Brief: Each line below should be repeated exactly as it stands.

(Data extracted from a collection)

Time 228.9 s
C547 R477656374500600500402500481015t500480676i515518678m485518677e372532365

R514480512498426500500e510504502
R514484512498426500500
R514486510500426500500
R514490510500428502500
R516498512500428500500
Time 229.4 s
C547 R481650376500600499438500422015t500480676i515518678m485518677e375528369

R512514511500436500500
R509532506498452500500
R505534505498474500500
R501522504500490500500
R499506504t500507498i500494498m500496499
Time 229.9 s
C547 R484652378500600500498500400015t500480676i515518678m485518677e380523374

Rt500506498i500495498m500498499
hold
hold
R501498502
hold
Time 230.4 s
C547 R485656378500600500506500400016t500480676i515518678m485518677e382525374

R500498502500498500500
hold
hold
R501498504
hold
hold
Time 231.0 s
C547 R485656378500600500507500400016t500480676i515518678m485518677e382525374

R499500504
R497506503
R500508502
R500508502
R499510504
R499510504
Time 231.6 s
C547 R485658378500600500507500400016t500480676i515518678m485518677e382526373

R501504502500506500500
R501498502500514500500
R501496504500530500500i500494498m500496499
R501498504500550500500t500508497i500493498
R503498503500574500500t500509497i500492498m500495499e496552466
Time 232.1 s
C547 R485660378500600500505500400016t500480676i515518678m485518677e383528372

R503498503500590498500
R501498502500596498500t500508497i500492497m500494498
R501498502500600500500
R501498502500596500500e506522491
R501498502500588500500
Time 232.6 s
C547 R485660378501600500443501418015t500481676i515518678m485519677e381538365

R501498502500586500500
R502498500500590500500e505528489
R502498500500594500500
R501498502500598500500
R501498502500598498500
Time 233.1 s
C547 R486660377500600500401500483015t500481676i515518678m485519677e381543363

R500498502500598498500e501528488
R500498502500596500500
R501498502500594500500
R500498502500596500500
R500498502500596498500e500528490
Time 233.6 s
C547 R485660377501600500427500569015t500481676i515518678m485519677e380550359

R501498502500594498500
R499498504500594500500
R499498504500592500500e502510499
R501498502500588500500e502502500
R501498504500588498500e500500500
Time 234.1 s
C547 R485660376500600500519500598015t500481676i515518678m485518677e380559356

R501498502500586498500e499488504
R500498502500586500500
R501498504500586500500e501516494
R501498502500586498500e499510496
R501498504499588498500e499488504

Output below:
Time 228.9 s
C547 R477656374500600500402500481015t500480676i515518678m485518677e372532365

R514480512498426500500e510504502
R514484512498426500500
R514486510500426500500
R514490510500428502500
R516498512500428500500
Time 229.4 s
C547 R481650376500600499438500422015t500480676i515518678m485518677e375528369

R512514511500436500500
R509532506498452500500
R505534505498474500500
R501522504500490500500
R499506504t500507498i500494498m500496499
Time 229.9 s
C547 R484652378500600500498500400015t500480676i515518678m485518677e380523374

Rt500506498i500495498m500498499
hold
hold
R501498502
hold
Time 230.4 s
C547 R485656378500600500506500400016t500480676i515518678m485518677e382525374

R500498502500498500500
hold
hold
R501498504
hold
hold
Time 231.0 s
C547 R485656378500600500507500400016t500480676i515518678m485518677e382525374

R499500504
R497506503
R500508502
R500508502
R499510504
R499510504
Time 231.6 s
C547 R485658378500600500507500400016t500480676i515518678m485518677e382526373

R501504502500506500500
R501498502500514500500
R501496504500530500500i500494498m500496499
R501498504500550500500t500508497i500493498
R503498503500574500500t500509497i500492498m500495499e496552466
Time 232.1 s
C547 R485660378500600500505500400016t500480676i515518678m485518677e383528372

R503498503500590498500
R501498502500596498500t500508497i500492497m500494498
R501498502500600500500
R501498502500596500500e506522491
R501498502500588500500
Time 232.6 s
C547 R485660378501600500443501418015t500481676i515518678m485519677e381538365

R501498502500586500500
R502498500500590500500e505528489
R502498500500594500500
R501498502500598500500
R501498502500598498500
Time 233.1 s
C547 R486660377500600500401500483015t500481676i515518678m485519677e381543363

R500498502500598498500e501528488
R500498502500596500500
R501498502500594500500
R500498502500596500500
R500498502500596498500e500528490
Time 233.6 s
C547 R485660377501600500427500569015t500481676i515518678m485519677e380550359

R501498502500594498500
R499498504500594500500
R499498504500592500500e502510499
R501498502500588500500e502502500
R501498504500588498500e500500500
Time 234.1 s
C547 R485660376500600500519500598015t500481676i515518678m485518677e380559356

R501498502500586498500e499488504
R500498502500586500500
R501498504500586500500e501516494
R501498502500586498500e499510496
R501498504499588498500e499488504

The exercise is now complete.